BRIEF DESCRIPTION OF THE DRAWINGS
[0051] The disclosure herein, with its features and advantages,
will emerge more clearly on reading the description given with
reference to the attached, example drawings in which:
[0052] FIG. 1 represents an embodiment of the system for generating
and following an optimized flight trajectory,
[0053] FIG. 2 represents an aircraft with the generation and
following system embedded,
[0054] FIG. 3 represents an embodiment of the generation and
following method.
DETAILED DESCRIPTION
[0055] The system 1 for generating and following an optimized
flight trajectory of an aircraft AC, called "generation system"
hereinafter in the description, is represented in FIG. 1.
[0056] The generation system 1, embedded on the aircraft AC (FIG.
2), comprises a determination module DET (DET for "determination
module") 2, a following module PATH-FOL (PATH-FOL for "path
following module") 3 and an update module UPDATE (UPDATE for
"update module") 4 which are implemented iteratively.
[0057] The determination module 2 is configured to determine a
long-term flight trajectory from an obstacle prediction model. The
long-term flight trajectory is established between a point of
departure and a point of arrival, in such a way that the flight
trajectory avoids (laterally and/or vertically) all the obstacles
which are likely to be encountered between the point of departure
and the point of arrival. This long-term trajectory determination
can also be called "strategic loop".
[0058] The obstacles can be considered as areas, vector forms such
as polygons or risk probability densities.
[0059] The determination module 2 can be included in a flight
management system FMS.
[0060] The obstacle prediction model can correspond to a
meteorological prediction model established on the ground and
loaded into a memory of the aircraft AC. It can be established
several hours before the flight. The obstacle prediction model can
be established by an information management device, for example an
electronic flight device of EFB device ("Electronic Flight Bag")

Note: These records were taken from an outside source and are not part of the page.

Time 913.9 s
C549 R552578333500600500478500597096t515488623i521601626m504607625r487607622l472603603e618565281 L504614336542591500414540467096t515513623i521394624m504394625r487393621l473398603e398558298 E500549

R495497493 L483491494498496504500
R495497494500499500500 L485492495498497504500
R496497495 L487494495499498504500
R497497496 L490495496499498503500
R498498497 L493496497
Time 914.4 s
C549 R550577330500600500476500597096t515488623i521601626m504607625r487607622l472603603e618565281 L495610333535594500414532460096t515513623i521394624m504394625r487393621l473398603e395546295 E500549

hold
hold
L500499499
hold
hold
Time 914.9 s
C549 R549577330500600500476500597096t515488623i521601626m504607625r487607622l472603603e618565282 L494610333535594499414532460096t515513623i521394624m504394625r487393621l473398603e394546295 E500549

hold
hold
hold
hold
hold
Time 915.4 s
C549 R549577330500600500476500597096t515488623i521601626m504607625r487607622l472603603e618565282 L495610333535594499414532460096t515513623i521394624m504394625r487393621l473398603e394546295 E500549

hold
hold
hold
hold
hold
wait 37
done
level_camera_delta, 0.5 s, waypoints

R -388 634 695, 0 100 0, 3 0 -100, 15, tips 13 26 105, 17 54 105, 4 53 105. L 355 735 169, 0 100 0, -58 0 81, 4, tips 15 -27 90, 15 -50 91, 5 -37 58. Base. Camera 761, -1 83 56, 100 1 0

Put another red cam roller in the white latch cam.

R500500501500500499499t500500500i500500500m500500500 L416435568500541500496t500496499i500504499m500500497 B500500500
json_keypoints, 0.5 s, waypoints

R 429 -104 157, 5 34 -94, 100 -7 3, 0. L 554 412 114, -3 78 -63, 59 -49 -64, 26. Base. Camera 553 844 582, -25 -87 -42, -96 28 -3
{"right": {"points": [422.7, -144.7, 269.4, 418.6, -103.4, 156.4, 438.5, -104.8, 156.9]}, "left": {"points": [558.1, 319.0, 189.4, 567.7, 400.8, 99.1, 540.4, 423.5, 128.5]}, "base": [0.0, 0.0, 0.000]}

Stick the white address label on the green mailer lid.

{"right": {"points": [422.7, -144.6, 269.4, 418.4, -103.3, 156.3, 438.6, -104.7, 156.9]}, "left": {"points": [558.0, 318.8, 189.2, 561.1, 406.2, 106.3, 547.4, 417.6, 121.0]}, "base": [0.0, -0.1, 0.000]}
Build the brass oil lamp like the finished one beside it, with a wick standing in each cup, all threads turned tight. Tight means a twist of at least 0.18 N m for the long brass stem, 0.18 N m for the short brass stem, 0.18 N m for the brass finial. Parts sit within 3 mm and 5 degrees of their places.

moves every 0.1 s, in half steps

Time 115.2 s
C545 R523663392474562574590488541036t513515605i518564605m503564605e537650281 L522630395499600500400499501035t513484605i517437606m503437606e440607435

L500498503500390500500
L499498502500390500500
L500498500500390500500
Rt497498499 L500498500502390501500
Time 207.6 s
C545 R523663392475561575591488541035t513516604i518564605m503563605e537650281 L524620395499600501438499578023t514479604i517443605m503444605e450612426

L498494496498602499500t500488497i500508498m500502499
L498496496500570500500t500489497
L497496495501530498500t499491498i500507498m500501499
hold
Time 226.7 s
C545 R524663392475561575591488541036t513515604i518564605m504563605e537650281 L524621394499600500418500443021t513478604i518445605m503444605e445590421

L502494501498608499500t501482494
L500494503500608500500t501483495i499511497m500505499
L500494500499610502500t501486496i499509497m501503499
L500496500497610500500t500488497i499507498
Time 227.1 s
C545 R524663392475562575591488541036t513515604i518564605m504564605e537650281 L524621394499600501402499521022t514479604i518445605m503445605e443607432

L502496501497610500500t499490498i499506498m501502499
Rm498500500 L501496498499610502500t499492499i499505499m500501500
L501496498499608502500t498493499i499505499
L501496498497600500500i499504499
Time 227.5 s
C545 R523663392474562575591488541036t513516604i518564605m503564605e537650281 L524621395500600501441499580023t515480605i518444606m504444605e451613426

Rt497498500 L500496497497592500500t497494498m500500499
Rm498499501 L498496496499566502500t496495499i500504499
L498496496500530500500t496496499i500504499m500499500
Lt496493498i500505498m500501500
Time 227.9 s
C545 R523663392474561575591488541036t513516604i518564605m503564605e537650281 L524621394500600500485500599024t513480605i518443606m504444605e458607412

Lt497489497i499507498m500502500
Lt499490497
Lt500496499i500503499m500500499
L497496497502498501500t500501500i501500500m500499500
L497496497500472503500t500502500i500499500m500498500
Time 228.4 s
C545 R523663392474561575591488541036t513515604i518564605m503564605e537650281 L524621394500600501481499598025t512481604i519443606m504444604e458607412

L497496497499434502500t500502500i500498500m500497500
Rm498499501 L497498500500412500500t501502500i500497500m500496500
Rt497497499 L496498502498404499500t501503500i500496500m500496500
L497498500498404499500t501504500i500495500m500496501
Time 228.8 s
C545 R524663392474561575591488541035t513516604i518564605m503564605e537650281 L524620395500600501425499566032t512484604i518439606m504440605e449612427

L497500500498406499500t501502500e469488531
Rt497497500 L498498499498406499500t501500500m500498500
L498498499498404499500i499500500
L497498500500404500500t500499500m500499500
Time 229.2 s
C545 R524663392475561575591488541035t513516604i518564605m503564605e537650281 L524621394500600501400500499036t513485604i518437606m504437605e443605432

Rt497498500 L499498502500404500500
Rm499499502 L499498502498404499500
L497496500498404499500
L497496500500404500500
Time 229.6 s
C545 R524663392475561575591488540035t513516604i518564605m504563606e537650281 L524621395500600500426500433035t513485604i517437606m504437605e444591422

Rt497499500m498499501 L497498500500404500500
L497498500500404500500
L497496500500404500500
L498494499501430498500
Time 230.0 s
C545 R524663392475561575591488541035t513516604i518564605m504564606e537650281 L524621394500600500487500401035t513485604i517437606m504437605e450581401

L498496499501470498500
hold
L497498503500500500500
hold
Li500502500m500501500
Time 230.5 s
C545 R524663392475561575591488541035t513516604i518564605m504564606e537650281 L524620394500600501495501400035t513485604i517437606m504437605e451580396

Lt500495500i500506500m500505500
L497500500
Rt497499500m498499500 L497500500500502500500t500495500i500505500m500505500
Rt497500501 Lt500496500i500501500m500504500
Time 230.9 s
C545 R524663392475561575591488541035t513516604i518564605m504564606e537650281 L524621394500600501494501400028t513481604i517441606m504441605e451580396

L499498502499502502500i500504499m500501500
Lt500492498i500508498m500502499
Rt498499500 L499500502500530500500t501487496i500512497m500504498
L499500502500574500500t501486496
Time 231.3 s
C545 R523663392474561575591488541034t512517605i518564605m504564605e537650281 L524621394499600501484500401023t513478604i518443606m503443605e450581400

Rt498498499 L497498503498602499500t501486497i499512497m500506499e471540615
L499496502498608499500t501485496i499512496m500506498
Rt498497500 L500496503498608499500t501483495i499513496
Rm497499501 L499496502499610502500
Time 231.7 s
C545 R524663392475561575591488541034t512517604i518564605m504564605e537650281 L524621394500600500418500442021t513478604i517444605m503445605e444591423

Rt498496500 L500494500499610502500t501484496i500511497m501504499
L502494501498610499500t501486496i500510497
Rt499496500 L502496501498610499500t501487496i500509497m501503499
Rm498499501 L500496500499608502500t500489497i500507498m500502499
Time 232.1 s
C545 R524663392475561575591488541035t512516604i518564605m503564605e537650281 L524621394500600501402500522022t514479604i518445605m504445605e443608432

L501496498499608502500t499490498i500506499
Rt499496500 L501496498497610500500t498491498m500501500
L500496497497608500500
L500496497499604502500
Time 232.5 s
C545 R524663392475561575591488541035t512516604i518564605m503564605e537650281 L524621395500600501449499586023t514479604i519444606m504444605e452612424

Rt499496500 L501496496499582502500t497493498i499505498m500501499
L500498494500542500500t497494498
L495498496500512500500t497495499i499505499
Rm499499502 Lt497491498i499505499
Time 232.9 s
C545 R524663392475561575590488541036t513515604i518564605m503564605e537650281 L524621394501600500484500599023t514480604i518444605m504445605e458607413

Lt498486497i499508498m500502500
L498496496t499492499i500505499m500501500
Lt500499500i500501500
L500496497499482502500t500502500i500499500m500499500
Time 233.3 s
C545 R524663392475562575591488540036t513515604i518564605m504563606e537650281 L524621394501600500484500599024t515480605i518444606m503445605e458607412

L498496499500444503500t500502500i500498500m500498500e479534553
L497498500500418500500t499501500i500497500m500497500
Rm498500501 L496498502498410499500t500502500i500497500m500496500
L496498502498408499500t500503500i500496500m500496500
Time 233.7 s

type which will have these predictions supplied, for example, by
datalinks by internet protocol IP.
[0061] According to a first embodiment, the obstacle prediction
model is loaded only before the flight.
[0062] According to a second embodiment, the obstacle prediction
model can be modified during flight and updated by a modification
module. The modification module is configured to modify the
obstacle prediction model from new meteorological data in the
medium and long term sent by a device on the ground.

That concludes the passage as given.